I don’t think you would get much more than say Manslaughter but enough states want deadly force to be a last resort on the street that this sort of ambushing wouldn’t fly long. If you kept your mouth fairly shut, maybe twice. But by Bully III, someone in the DA’s office is going to start talking pattern of behavior.
IIRC there was a cabbie who decided to go all “Taxi Driver” and take the worst fares in the worst places and times. He clocked up three kills; I believe #4 got him charged althoufgh I don’t remember the results. Florida sticks in my brain but so does Baltimore.
Volokh provides a nice analysis of this (as it pertains to Texas), and if you’re interested in this, you really should take a look at it for more depth.
In particular, it looks like it would hinge on whether Adventurous’s actions could be considered a provocation beyond a reasonable doubt. My gut says no, but there’s definitely some ambiguity.
OK, this was something I thought would be obvious from the OP: No, nobody would consider Adventurous to have provoked it on the spot unless you consider someone walking down a specific region of public property at a specific time of night to be “provocative”, and I think anyone taking that stand would have a lot of explaining to do to the Take Back The Night people of the world.
I mean, I don’t get to stipulate matters of law in my OPs, but I do get to stipulate matters of fact, and I consider that to have been pretty well stipulated.
Let me play the role a moment.
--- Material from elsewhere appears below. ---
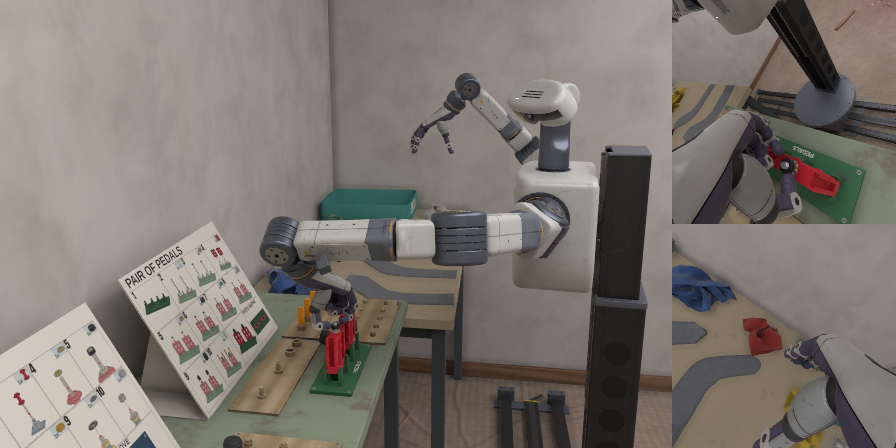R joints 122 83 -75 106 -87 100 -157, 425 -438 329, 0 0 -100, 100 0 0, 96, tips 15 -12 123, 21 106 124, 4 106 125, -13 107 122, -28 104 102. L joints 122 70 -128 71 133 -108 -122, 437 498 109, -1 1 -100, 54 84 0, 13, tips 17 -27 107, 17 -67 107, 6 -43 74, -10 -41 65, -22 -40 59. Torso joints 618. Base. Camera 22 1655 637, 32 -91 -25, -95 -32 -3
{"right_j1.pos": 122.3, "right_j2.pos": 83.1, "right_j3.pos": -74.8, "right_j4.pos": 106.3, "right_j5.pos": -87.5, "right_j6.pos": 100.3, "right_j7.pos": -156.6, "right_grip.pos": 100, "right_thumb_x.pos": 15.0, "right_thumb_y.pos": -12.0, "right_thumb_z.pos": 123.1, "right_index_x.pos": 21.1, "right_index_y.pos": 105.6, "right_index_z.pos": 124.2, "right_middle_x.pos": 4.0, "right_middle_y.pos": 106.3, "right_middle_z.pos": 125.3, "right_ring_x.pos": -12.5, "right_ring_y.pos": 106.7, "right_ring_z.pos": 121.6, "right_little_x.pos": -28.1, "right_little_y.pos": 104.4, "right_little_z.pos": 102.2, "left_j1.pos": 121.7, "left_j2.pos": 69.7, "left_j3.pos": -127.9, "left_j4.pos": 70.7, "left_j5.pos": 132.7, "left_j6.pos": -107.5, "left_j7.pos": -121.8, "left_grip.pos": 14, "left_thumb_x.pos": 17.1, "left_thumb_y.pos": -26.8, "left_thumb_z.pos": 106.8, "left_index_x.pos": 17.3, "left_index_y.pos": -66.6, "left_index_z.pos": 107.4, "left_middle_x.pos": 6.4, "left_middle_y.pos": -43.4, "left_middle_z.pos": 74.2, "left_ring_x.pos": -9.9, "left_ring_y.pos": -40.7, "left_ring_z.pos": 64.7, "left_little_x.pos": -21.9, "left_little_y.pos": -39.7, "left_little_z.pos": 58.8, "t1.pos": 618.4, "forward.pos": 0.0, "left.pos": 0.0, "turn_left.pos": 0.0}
If I’m trying to be mugged so I can kill the mugger, I’m going to do something to make myself a better target. Wrong neighborhood, wrong clothing, wrong time - something. A white guy walking around South Park at 3 in the afternoon has little chance of getting mugged; I’m better off walking around Manchester or North Charles Street at 1am. That’s just how it is. If I act confused and put on a tux, I can almost promise myself I’m going to be mugged. Remember, the line was “Let’s say Adventurous goes out with the explicit purpose of getting mugged, winning the fight, and leaving the city down precisely one mugger.”
Cops aren’t stupid as you note by assuming the plan comes to light. That is where (b) comes into play. Was he provoking on the spot? Possibly (or maybe even probably) not. Was he legally provocative? Very likely. And chances are the courts would be asked to sort it all out.